En el núcleo de interfase la cromatina es ampliamente extendida o poco

condensada comparativamente con el estado de metafase, para ejemplificar esta

condensación el cromosoma 1 extendido mediría cerca de 15cm. Y asociado a

proteínas es de 1.5cm. la fibra de ADN-HISTONAS presenta un grosor de ~ 10nm.

denominada FIBRA de NUCLEOSOMA. Continua el empaquetamiento de la cromatina

dando una estructura secundaria de aproximadamente ~ 30nm. denominada

SOLENOIDE que corresponde a la cromatina del núcleo de interfase. (Fig. NIVELES

DE ORGANIZACIÓN DE CROMATINA A CROMOSOMA). Esta fibra parece ser la

unidad fundamental de la organización de la cromatina. Cada vuelta del solenoide

contiene 6 núcleosomas, con este nivel de compactación el cromosoma 1 es de 0.3cm.

de largo. Los solenoides se presentan con ASAS de la fibra a intervalos de 10 a 100kb

unidas a proteínas no-histonas de la matriz nuclear, las asas pueden ser el inicio de un

engrosamiento de la fibra que se tiñe altamente denominado CROMOMERO son

visibles al inicio de la mitosis y son responsables de las bandas “G” de los cromosomas.

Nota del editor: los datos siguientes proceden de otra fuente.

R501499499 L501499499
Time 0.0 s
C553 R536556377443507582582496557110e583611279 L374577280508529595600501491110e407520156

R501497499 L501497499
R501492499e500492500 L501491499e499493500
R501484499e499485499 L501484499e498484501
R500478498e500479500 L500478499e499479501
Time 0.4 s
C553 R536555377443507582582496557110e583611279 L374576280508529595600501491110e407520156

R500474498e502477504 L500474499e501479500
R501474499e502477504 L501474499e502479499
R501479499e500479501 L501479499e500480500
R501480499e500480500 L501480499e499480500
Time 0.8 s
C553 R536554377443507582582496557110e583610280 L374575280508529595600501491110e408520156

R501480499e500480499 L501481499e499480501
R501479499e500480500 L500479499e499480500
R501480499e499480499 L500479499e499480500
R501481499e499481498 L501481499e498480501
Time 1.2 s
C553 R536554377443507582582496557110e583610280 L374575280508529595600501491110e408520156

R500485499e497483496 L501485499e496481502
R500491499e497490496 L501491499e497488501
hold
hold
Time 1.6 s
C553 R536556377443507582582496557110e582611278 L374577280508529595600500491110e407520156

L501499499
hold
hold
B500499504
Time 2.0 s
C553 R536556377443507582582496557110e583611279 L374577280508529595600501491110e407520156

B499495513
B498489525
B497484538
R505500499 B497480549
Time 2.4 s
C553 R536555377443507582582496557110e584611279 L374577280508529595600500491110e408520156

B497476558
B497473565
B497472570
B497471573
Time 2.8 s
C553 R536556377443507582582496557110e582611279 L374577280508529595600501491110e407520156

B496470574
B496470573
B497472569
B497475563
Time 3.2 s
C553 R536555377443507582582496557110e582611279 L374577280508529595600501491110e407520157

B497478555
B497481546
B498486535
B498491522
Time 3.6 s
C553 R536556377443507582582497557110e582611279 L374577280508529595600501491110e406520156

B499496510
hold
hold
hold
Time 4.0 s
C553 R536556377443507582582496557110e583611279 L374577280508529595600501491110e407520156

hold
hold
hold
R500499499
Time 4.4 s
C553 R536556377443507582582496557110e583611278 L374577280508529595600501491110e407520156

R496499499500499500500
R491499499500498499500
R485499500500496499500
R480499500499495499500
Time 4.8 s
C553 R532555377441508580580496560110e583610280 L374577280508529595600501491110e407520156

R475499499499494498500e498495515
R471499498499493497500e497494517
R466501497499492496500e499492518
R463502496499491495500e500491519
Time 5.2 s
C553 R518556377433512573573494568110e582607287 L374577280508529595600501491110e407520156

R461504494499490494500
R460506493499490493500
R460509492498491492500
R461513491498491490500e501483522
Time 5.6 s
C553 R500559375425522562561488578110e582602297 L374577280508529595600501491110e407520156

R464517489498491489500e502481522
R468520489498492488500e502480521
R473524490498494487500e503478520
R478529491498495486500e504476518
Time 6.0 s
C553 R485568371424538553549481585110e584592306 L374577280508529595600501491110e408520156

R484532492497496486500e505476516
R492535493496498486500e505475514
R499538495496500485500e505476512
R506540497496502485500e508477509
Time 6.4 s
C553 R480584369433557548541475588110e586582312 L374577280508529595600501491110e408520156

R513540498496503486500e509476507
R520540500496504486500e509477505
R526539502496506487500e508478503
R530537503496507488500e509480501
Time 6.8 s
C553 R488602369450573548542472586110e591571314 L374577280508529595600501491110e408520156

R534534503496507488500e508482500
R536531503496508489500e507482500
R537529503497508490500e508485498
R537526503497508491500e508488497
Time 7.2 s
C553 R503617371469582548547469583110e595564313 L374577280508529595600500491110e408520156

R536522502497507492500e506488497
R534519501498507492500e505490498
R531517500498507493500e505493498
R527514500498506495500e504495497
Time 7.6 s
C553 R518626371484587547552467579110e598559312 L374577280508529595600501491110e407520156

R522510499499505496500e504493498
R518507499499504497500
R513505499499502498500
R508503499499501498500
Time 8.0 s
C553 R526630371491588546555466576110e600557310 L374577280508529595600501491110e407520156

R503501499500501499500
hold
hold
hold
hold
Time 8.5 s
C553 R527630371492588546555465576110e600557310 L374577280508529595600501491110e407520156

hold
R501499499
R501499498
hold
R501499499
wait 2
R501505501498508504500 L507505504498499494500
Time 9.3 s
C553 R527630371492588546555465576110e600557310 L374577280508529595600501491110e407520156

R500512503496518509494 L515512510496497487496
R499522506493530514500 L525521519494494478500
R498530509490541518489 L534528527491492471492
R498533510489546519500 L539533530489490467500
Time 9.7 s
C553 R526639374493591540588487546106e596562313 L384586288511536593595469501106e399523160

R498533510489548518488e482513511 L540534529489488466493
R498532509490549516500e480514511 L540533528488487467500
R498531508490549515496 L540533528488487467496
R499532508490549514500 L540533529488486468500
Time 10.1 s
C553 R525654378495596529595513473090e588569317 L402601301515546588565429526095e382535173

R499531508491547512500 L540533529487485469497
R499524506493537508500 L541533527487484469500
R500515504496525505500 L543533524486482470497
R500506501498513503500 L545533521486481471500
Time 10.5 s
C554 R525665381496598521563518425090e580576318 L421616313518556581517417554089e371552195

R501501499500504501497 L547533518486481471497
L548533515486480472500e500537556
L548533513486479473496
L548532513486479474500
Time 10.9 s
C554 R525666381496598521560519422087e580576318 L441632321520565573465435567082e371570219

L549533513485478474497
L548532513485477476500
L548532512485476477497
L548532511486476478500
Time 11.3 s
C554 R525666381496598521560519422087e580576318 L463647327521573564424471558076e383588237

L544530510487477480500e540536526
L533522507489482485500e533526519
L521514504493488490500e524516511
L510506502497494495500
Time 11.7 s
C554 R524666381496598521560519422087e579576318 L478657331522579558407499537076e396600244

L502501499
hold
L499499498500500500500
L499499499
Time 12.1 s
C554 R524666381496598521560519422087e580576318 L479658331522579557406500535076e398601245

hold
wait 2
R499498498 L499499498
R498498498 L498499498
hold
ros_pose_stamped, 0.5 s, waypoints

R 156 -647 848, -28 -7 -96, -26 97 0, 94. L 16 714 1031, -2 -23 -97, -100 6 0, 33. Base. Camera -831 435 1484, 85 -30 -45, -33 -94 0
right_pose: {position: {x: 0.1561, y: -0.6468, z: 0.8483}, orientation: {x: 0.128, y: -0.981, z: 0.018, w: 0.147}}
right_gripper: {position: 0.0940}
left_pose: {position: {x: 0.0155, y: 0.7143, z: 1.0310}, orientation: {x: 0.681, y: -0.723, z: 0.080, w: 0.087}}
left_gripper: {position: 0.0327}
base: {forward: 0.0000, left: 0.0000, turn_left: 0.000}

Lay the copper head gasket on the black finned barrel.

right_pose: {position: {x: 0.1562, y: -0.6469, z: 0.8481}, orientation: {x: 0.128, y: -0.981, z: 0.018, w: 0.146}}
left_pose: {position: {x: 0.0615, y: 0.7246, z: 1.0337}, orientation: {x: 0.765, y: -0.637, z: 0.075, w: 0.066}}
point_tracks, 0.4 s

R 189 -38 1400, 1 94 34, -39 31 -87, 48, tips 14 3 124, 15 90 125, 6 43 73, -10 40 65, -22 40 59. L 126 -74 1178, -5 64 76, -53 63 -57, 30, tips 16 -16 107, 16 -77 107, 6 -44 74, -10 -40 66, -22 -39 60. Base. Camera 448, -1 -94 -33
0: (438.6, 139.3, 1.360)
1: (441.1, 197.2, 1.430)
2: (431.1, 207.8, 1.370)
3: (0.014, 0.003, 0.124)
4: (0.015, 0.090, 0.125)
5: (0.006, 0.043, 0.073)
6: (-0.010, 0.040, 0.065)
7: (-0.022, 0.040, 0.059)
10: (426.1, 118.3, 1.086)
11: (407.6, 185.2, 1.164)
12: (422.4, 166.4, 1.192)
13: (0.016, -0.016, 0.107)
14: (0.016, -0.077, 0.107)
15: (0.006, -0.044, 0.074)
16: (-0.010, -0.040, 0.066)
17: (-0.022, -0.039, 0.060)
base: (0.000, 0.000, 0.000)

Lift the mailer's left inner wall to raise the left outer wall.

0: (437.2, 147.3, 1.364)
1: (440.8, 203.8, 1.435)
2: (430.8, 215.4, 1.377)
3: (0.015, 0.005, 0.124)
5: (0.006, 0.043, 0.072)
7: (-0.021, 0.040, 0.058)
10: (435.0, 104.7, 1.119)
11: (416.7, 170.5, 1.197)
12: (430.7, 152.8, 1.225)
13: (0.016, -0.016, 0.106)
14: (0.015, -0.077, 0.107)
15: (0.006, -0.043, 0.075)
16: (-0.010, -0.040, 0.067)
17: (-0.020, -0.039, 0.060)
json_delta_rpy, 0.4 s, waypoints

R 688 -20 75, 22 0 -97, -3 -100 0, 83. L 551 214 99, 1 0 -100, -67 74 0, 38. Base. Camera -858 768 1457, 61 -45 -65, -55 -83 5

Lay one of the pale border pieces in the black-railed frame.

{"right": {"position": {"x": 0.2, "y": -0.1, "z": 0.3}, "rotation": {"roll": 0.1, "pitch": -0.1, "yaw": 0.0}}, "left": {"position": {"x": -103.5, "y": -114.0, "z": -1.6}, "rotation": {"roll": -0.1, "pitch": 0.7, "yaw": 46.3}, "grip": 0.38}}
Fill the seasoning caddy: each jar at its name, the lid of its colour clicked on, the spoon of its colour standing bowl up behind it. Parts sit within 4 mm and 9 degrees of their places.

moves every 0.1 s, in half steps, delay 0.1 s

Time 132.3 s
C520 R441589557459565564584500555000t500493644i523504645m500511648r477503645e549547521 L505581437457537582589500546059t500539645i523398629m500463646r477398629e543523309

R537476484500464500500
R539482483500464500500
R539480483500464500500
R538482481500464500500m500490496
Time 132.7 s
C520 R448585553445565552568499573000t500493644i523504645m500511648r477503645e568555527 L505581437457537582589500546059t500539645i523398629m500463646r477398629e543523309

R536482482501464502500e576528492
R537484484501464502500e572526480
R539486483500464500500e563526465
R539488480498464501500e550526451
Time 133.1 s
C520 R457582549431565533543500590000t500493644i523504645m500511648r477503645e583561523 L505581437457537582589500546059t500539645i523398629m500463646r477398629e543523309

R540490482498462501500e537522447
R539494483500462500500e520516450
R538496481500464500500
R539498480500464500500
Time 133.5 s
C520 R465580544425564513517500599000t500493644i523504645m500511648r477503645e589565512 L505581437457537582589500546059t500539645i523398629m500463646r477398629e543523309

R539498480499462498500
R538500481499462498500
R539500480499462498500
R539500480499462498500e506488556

La matriz nuclear esta constituida de proteínas fibrosas que se unen a la cromatina y

son indispensables para llevar a cabo funciones de transcripción y replicación, cuando

se eliminan la matriz se pierden las asas formadas por la cromatina, el ADN se une a

sitios específicos de este material proteínico denominando a estas zonas de adhesión

MAR (Matriz attachment regions).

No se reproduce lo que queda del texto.